The push to work from home during the coronavirus pandemic is straining cybersecurity professionals around the country tasked with ensuring workers are able to not only work efficiently from remote locations — but to do so safely. This rapid shift is a tall order for an industry that was already in need of skilled professionals long before the pandemic took hold.

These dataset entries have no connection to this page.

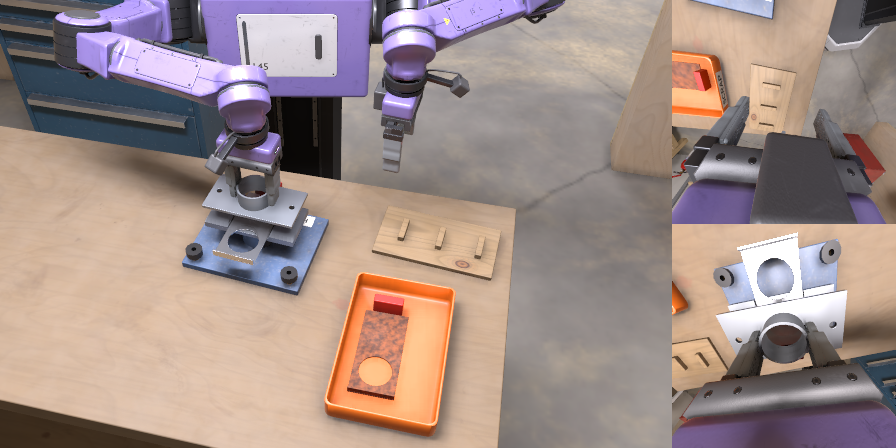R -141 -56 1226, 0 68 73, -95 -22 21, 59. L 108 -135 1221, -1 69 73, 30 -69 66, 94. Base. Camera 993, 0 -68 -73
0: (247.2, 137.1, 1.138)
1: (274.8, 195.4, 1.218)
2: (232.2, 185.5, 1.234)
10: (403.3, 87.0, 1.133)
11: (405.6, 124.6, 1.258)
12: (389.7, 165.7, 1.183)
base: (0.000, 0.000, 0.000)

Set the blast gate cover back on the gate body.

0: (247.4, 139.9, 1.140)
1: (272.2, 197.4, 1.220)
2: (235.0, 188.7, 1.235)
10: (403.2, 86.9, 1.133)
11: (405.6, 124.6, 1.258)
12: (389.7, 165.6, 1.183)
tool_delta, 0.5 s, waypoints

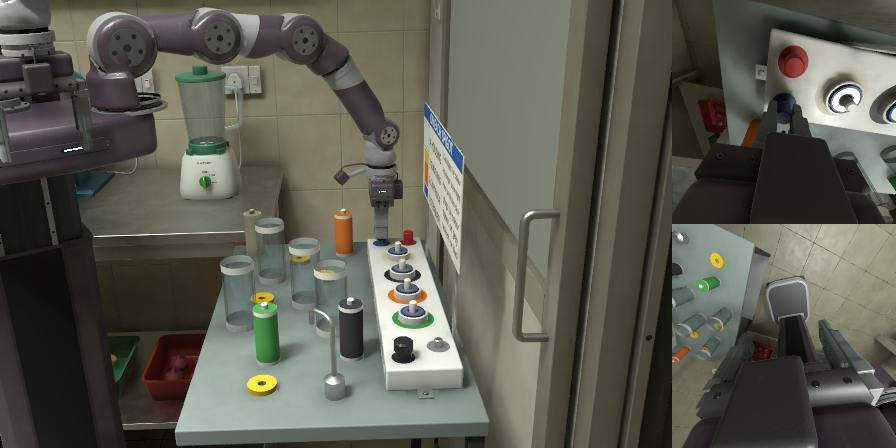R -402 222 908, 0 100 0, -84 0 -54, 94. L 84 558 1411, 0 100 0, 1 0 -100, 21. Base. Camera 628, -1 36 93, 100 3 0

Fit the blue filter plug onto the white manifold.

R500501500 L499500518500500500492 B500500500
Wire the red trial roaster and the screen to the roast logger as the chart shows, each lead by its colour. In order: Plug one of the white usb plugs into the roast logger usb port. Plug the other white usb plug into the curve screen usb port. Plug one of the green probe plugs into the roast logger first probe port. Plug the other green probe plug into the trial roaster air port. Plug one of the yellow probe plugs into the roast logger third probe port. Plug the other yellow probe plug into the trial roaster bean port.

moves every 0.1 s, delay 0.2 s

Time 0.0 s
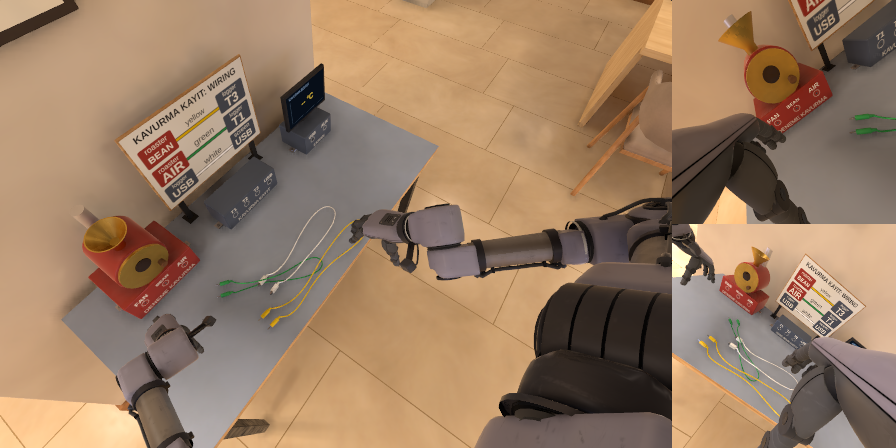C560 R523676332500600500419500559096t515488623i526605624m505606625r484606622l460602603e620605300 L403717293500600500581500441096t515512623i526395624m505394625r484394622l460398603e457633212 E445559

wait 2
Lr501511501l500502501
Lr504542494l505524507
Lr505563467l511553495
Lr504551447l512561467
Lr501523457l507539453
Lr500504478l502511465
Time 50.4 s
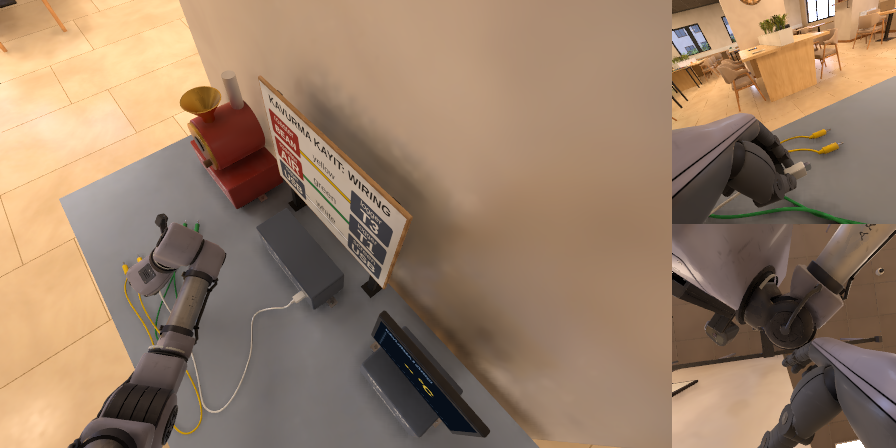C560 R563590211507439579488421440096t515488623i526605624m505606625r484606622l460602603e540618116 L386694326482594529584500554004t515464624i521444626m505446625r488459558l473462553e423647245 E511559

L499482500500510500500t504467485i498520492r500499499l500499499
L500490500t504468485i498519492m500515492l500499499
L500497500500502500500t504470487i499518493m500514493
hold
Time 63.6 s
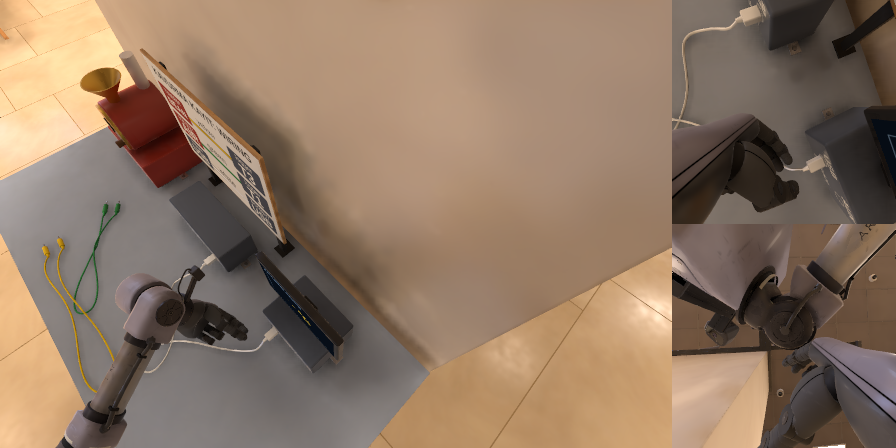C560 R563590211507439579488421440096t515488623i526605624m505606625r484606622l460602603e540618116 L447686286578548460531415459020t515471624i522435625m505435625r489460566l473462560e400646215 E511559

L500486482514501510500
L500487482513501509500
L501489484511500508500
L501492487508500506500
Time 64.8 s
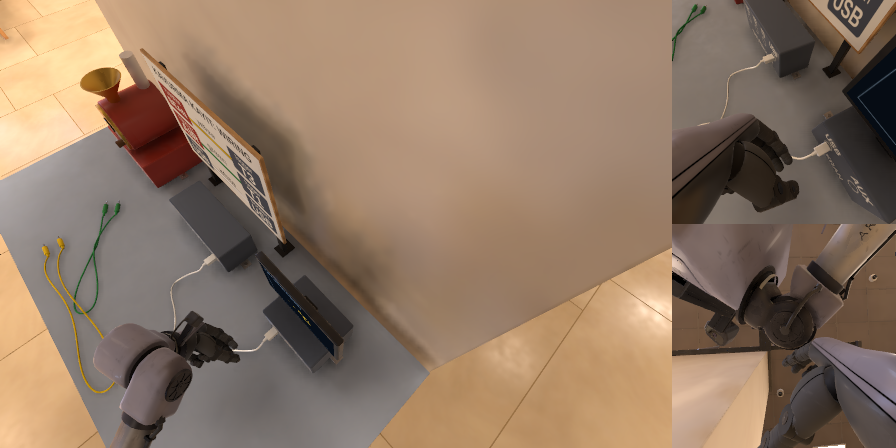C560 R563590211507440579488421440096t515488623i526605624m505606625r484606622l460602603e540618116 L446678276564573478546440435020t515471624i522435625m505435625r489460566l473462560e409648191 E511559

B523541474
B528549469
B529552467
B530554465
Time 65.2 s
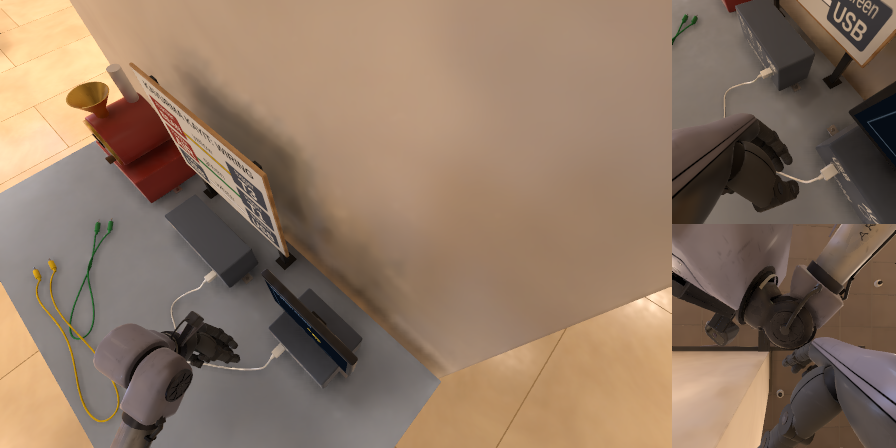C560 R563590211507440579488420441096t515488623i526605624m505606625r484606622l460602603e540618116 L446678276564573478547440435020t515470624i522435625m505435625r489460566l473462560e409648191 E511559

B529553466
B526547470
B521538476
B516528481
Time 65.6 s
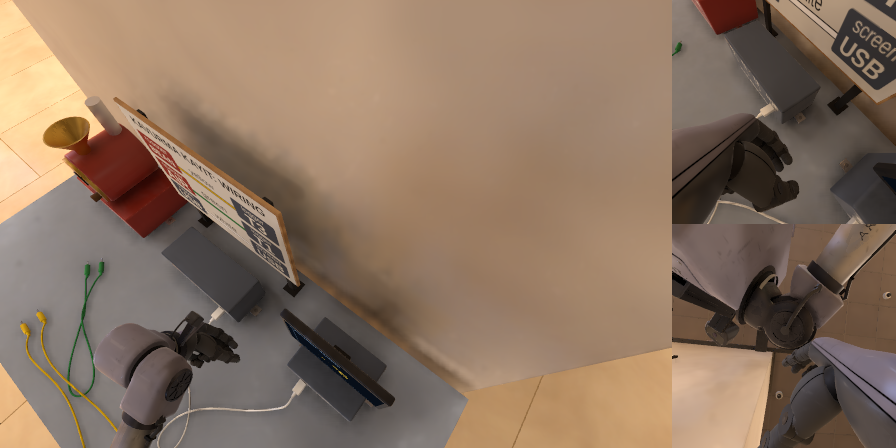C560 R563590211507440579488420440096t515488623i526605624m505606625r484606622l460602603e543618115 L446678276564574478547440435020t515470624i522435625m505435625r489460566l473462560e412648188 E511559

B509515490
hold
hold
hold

Cybersecurity workers were taken off some or all of their typical security duties to assist with other IT-related tasks, including equipping mobile workforces, according to an April survey from global nonprofit (ISC)2, the largest association of certified cybersecurity professionals. The survey of 256 cyber pros found nearly half were re-tasked and that a quarter said cybersecurity incidents increased since the transition to remote work, with some seeing as many as double the number of incidents. Separate data from another nonprofit cybersecurity group, the Information Systems Security Association, found a 63% increase in cyberattacks related to the pandemic, calling Covid a "once-in-a-lifetime opportunity for hackers and online scammers."
"We are outnumbered—the people that are doing bad things, whether it's a nation-state type of activity or cybercrime—the good guys and gals were vastly outnumbered prior to the pandemic," says David Shearer, CEO of (ISC)2. "It has a compounding effect to what was already a challenge... take all of this technology we are becoming more and more reliant on and it's scaling in a massive pace."
The group reported in late 2019 that 2.8 million professionals work in cybersecurity jobs globally, but the industry would need another 4 million trained workers in order to properly defend organizations and close the skills gap. That includes about half a million workers needed in the U.S. to meet demand. A separate survey of more than 300 cybersecurity professionals from ISSA shows that 70% of organizations report being impacted by the worker shortage and 45% of respondents say the cybersecurity skills shortage and its associated impacts have only gotten worse in recent years.
Shearer said to fill the talent gap, more outreach needs to be done to recruit younger workers into the aging workforce, as well as more diverse cybersecurity workers.
"Diversity is a big part of it — women are underrepresented, it's improving. We also here in the United states need to look at other underrepresented minority groups and get them into the fold because it's going to take everyone we can find to be interested in cyber," he said. "As people start to retire, it's only going to exacerbate the fact that it's an undersized cyber workforce."
Jobs can be lucrative in the field as well—(ISC)2′s data finds the average North American salary for cybersecurity professionals is $90,000 a year and those who hold security certifications can make more.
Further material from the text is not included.